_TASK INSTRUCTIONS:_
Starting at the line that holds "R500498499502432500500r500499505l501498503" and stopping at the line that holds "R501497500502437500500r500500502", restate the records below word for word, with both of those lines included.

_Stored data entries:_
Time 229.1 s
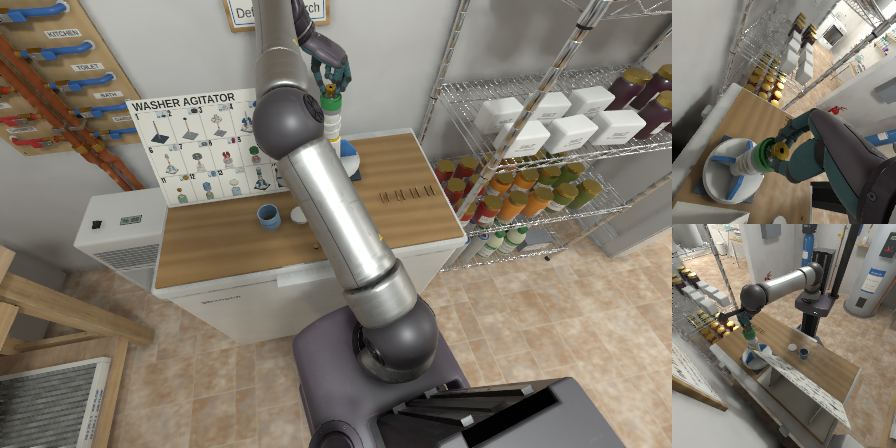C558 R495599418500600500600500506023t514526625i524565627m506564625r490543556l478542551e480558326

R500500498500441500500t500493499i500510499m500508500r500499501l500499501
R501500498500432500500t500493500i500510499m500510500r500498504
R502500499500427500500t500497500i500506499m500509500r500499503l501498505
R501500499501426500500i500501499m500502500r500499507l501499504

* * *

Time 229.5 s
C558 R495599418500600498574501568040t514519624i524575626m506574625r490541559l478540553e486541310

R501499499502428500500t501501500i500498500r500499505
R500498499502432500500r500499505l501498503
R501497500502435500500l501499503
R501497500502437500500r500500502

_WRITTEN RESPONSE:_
R500498499502432500500r500499505l501498503
R501497500502435500500l501499503
R501497500502437500500r500500502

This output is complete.